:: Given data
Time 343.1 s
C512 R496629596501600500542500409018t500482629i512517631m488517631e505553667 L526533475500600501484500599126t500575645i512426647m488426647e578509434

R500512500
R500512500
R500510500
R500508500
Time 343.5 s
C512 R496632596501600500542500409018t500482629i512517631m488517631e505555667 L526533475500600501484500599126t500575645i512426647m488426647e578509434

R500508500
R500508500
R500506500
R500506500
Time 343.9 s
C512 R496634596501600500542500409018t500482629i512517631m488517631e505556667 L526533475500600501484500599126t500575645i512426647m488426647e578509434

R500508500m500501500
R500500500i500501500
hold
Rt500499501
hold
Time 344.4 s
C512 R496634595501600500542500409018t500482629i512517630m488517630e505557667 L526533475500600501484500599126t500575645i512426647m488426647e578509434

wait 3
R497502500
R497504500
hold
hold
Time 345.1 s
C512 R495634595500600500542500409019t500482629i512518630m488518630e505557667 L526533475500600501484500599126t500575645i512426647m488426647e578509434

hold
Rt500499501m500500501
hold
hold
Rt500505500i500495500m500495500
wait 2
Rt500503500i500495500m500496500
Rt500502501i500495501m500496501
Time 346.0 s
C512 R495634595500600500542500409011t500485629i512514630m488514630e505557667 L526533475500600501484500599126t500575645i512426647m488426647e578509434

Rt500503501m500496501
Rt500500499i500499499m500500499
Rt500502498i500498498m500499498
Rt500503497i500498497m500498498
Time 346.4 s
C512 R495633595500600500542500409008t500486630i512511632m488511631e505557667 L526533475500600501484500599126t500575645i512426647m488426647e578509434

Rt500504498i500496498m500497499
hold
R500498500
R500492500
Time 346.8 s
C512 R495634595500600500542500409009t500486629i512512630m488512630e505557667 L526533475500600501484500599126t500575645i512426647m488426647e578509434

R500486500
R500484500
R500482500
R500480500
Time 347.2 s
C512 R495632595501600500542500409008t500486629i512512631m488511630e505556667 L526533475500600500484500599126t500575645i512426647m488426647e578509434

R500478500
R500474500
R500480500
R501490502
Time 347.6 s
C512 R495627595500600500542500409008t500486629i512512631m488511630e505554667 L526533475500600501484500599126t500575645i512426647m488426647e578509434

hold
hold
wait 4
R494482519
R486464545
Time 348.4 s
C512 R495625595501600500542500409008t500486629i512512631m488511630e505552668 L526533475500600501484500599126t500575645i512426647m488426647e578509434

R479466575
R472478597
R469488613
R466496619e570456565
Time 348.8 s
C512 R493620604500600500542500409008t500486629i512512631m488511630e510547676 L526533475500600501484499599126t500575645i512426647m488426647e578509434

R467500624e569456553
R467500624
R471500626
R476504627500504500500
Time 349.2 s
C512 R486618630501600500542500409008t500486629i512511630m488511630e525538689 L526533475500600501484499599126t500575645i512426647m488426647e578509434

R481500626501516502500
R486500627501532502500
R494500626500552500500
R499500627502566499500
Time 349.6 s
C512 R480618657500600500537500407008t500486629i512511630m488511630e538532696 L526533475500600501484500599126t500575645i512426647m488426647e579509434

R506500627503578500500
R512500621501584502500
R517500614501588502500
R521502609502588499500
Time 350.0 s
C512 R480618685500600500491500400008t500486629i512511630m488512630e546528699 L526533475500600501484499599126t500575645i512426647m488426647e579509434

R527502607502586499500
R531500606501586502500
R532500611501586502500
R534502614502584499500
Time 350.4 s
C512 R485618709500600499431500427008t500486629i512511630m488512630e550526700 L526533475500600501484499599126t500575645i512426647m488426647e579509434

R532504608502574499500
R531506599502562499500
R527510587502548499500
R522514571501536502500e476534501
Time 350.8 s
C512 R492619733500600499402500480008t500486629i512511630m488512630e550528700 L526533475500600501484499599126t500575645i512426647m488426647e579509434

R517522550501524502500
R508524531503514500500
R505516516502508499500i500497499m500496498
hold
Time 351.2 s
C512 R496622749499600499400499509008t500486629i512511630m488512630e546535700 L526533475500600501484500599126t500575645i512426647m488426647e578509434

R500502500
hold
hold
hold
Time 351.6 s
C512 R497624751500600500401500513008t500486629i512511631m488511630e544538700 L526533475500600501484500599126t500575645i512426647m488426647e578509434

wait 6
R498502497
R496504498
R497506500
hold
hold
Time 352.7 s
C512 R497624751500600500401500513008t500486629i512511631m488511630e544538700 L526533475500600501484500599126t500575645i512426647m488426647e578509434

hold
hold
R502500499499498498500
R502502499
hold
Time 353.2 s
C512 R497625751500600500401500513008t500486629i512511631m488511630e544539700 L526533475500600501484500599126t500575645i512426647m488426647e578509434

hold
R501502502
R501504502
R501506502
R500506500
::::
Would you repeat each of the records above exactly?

Time 343.1 s
C512 R496629596501600500542500409018t500482629i512517631m488517631e505553667 L526533475500600501484500599126t500575645i512426647m488426647e578509434

R500512500
R500512500
R500510500
R500508500
Time 343.5 s
C512 R496632596501600500542500409018t500482629i512517631m488517631e505555667 L526533475500600501484500599126t500575645i512426647m488426647e578509434

R500508500
R500508500
R500506500
R500506500
Time 343.9 s
C512 R496634596501600500542500409018t500482629i512517631m488517631e505556667 L526533475500600501484500599126t500575645i512426647m488426647e578509434

R500508500m500501500
R500500500i500501500
hold
Rt500499501
hold
Time 344.4 s
C512 R496634595501600500542500409018t500482629i512517630m488517630e505557667 L526533475500600501484500599126t500575645i512426647m488426647e578509434

wait 3
R497502500
R497504500
hold
hold
Time 345.1 s
C512 R495634595500600500542500409019t500482629i512518630m488518630e505557667 L526533475500600501484500599126t500575645i512426647m488426647e578509434

hold
Rt500499501m500500501
hold
hold
Rt500505500i500495500m500495500
wait 2
Rt500503500i500495500m500496500
Rt500502501i500495501m500496501
Time 346.0 s
C512 R495634595500600500542500409011t500485629i512514630m488514630e505557667 L526533475500600501484500599126t500575645i512426647m488426647e578509434

Rt500503501m500496501
Rt500500499i500499499m500500499
Rt500502498i500498498m500499498
Rt500503497i500498497m500498498
Time 346.4 s
C512 R495633595500600500542500409008t500486630i512511632m488511631e505557667 L526533475500600501484500599126t500575645i512426647m488426647e578509434

Rt500504498i500496498m500497499
hold
R500498500
R500492500
Time 346.8 s
C512 R495634595500600500542500409009t500486629i512512630m488512630e505557667 L526533475500600501484500599126t500575645i512426647m488426647e578509434

R500486500
R500484500
R500482500
R500480500
Time 347.2 s
C512 R495632595501600500542500409008t500486629i512512631m488511630e505556667 L526533475500600500484500599126t500575645i512426647m488426647e578509434

R500478500
R500474500
R500480500
R501490502
Time 347.6 s
C512 R495627595500600500542500409008t500486629i512512631m488511630e505554667 L526533475500600501484500599126t500575645i512426647m488426647e578509434

hold
hold
wait 4
R494482519
R486464545
Time 348.4 s
C512 R495625595501600500542500409008t500486629i512512631m488511630e505552668 L526533475500600501484500599126t500575645i512426647m488426647e578509434

R479466575
R472478597
R469488613
R466496619e570456565
Time 348.8 s
C512 R493620604500600500542500409008t500486629i512512631m488511630e510547676 L526533475500600501484499599126t500575645i512426647m488426647e578509434

R467500624e569456553
R467500624
R471500626
R476504627500504500500
Time 349.2 s
C512 R486618630501600500542500409008t500486629i512511630m488511630e525538689 L526533475500600501484499599126t500575645i512426647m488426647e578509434

R481500626501516502500
R486500627501532502500
R494500626500552500500
R499500627502566499500
Time 349.6 s
C512 R480618657500600500537500407008t500486629i512511630m488511630e538532696 L526533475500600501484500599126t500575645i512426647m488426647e579509434

R506500627503578500500
R512500621501584502500
R517500614501588502500
R521502609502588499500
Time 350.0 s
C512 R480618685500600500491500400008t500486629i512511630m488512630e546528699 L526533475500600501484499599126t500575645i512426647m488426647e579509434

R527502607502586499500
R531500606501586502500
R532500611501586502500
R534502614502584499500
Time 350.4 s
C512 R485618709500600499431500427008t500486629i512511630m488512630e550526700 L526533475500600501484499599126t500575645i512426647m488426647e579509434

R532504608502574499500
R531506599502562499500
R527510587502548499500
R522514571501536502500e476534501
Time 350.8 s
C512 R492619733500600499402500480008t500486629i512511630m488512630e550528700 L526533475500600501484499599126t500575645i512426647m488426647e579509434

R517522550501524502500
R508524531503514500500
R505516516502508499500i500497499m500496498
hold
Time 351.2 s
C512 R496622749499600499400499509008t500486629i512511630m488512630e546535700 L526533475500600501484500599126t500575645i512426647m488426647e578509434

R500502500
hold
hold
hold
Time 351.6 s
C512 R497624751500600500401500513008t500486629i512511631m488511630e544538700 L526533475500600501484500599126t500575645i512426647m488426647e578509434

wait 6
R498502497
R496504498
R497506500
hold
hold
Time 352.7 s
C512 R497624751500600500401500513008t500486629i512511631m488511630e544538700 L526533475500600501484500599126t500575645i512426647m488426647e578509434

hold
hold
R502500499499498498500
R502502499
hold
Time 353.2 s
C512 R497625751500600500401500513008t500486629i512511631m488511630e544539700 L526533475500600501484500599126t500575645i512426647m488426647e578509434

hold
R501502502
R501504502
R501506502
R500506500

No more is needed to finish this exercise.